13.8.08

Defying Age

I was listening to a brilliant TED talk earlier today, Why We Age and How We Can Avoid It, by Aubrey de Grey. In it he discusses the possibilities for how we may manage to overcome age in the future, and possibly even live forever. I recommend you go watch it, but the talk itself isn't really what I want to discuss, but rather what I'm seeing a lot of in the comments.

Let me preface this a little; I don't believe in a god, gods, godlike beings, deity, or anything of the sort. I believe that everything physical can be described by physical science though our current understanding may be incomplete, and that the watchmaker analogy is deeply and fundamentally flawed. It is flawed because it predicates a fundamental set of physical rules and relations, a natural law that is simply on a "divine" layer, which begs the question who designed the layer upon which the designer resides. Even if you could answer that question it would destroy the fundamental concept of most godly theologies because it would imply an infinite chain of gods... including at least one in our layer of natural law. Note though that I don't ascribe to the title atheist. I am simply of the opinion that 99% of religions literally MUST be wrong due to their contradictory nature, and since I can know nothing either way, there is no point at all in worrying about it. (There will be plenty of time to consider god after death, assuming I don't simply stop existing.)

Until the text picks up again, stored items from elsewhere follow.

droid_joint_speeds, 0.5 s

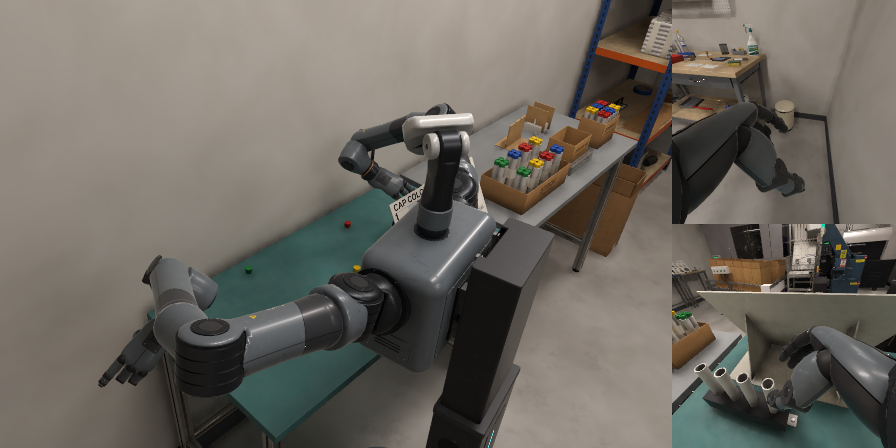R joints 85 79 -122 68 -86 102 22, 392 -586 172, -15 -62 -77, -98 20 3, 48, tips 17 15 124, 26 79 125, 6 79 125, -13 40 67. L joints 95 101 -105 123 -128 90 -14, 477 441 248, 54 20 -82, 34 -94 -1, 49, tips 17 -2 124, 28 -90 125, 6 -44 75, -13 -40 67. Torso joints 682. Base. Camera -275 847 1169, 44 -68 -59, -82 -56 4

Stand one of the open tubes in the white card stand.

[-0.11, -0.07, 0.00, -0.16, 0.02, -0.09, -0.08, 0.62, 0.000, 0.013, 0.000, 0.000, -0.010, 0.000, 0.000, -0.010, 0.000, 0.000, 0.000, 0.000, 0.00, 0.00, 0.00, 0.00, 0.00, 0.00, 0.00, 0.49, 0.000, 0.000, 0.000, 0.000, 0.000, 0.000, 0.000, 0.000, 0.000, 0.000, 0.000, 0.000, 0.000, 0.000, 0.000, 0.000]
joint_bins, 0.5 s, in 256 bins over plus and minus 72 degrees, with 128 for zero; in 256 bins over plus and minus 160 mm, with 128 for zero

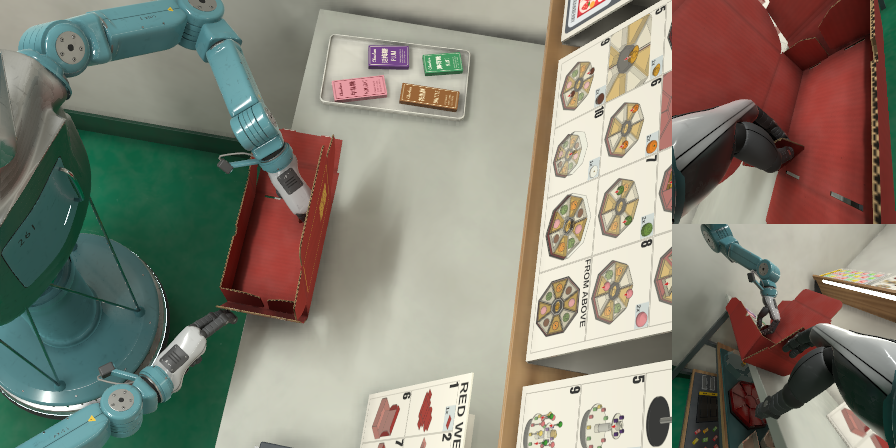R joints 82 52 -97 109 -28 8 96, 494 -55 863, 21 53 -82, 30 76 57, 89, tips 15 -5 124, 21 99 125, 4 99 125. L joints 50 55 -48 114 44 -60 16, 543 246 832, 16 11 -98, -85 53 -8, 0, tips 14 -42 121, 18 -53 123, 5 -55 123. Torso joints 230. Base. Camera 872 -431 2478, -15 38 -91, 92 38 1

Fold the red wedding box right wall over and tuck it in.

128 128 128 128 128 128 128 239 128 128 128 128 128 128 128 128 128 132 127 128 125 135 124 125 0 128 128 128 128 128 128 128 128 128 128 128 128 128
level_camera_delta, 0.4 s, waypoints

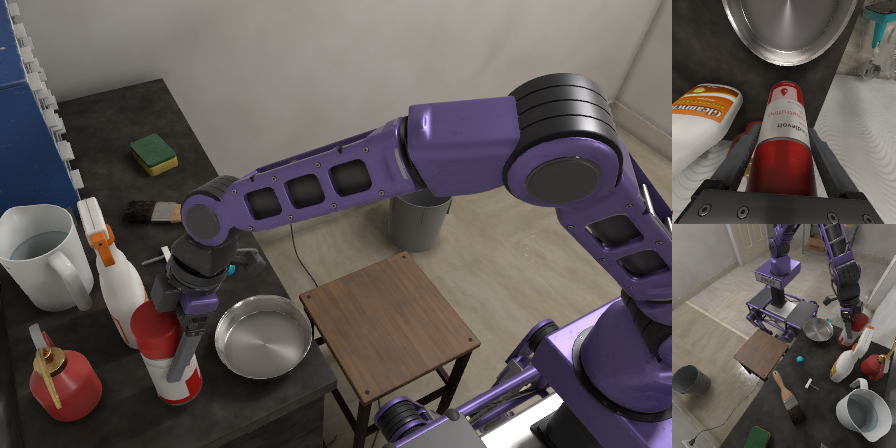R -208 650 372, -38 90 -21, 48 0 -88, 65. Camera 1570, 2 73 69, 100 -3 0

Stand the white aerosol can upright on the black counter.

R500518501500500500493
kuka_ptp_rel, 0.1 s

Now that I have that out of the way, lets get to the meat and potatoes of the aging discussions. First and foremost, death is not a primary product of evolution. We were not evolved specifically to die, we simply had no reason to biologically evolve not to once we had a long enough life to reproduce. If we assume that our body will only die of age related complications in the 80-120 year range of life, then for most of our race's collective lifespan we haven't even pushed the edge of what evolution allotted us.

But the evolution discussion brings up another fundamental cross thought. Some make the argument that we should be evolving into optimal beings not staying stagnant at our current place. Natural selection has three requirements however, diversity, selection and replication, which means humans are no longer under it's biological sway. Yes, we are diverse, yes we replicate, however we are no longer biologically selective outside of a very small cross section. At least in the developed world, more people live than die, and almost all diversity can be accepted along side the current mutations. Even the small portion of our population that could have been below the line for possible replication is being pulled up through the medicinal curing of otherwise fatal or sterilizing complications.

It may not be true for the entire world just yet, but we are only moving towards non-selection, not away from it. The reason why is because we have already been gifted with evolutions greatest gift, sentient intelligence. Our intelligence has allowed us to move away from biological limitations and through ideas and tools continue to evolve without hardly any reference to biology. Biology has already created the "optimal" species, a species that can optimize itself, and with good ideas we don't have to wait a hundred thousand generations. If we really are a few decades out from the first steps in increased longevity, then we would have to be very poorly evolved indeed to ignore it.

Secondly, I don't care if you think there is an afterlife and you assume that anyone who doesn't must live in abject fear of death. It's your burden to bear in life that you are such a presumptuous twat. Let me put it quite clearly, I do not fear death just like I don't fear getting the flu. However, if you asked me which I would rather do, have the flu or be healthy, I'd rather be healthy, if you asked me whether I would rather live or die, I would rather live. Why? Because I can do more things that I care about alive than I can dead.

Along the whole afterlife lines, it's great if you're looking forward to dieing and going on that wondrous journey. I'm not. I really would rather live for as long as I possibly can in a healthy state, and if that means forever... great. You can opt out, that's fine, you are allowed to have that choice, if however your not liking the idea of living forever means I can't you can rightly fuck off.

I'm not going to mince words here, I've been suicidal for years and at the end of the day I've never thought of taking anyone else with me. If you feel the need to die at some point of old age, great, but return my favor and don't try and take everyone who wants this stuff with you. Who knows, maybe even you won't want to die right away when you actually have the option.

Finally, the sociological issue. I rather thought that a whole lot of what a bunch of very smart people were plying themselves to was to fix the sociology gaps by raising everyone's standards. If you think that doing that is impossible... you are welcome to your opinion. The rest of us would like to have this option even if it is terribly expensive and hard to get at first. Those are hurdles we can deal with, who knows, maybe you'll get loans to pay for it and your credit score really will be a life or death matter. Still I'm sure we'll have lots of scientists working to make it cheaper and plenty of pressure to make it more available to charity organizations. Also, just because we aren't solving all the worlds problem's today doesn't mean it'll be impossible to in the future, have some hope in your fellow man.

Oh... one last thought on the comments. If the concept is to repair a large amount of the damage aging has done to your cells before they become a pathology, then you won't have to wait 50 years to get reliable test results. In fact it should be as simple as comparing the cells before and after treatment, and maybe a couple years of observation to ensure that the cells are sustaining damage at the same rate as before the therapy.

My personal note on the talk, even if he is being optimistic on the time frame, I am still young enough to probably be in the group to benefit from this research. Kind of makes me wish I had money to help fund it.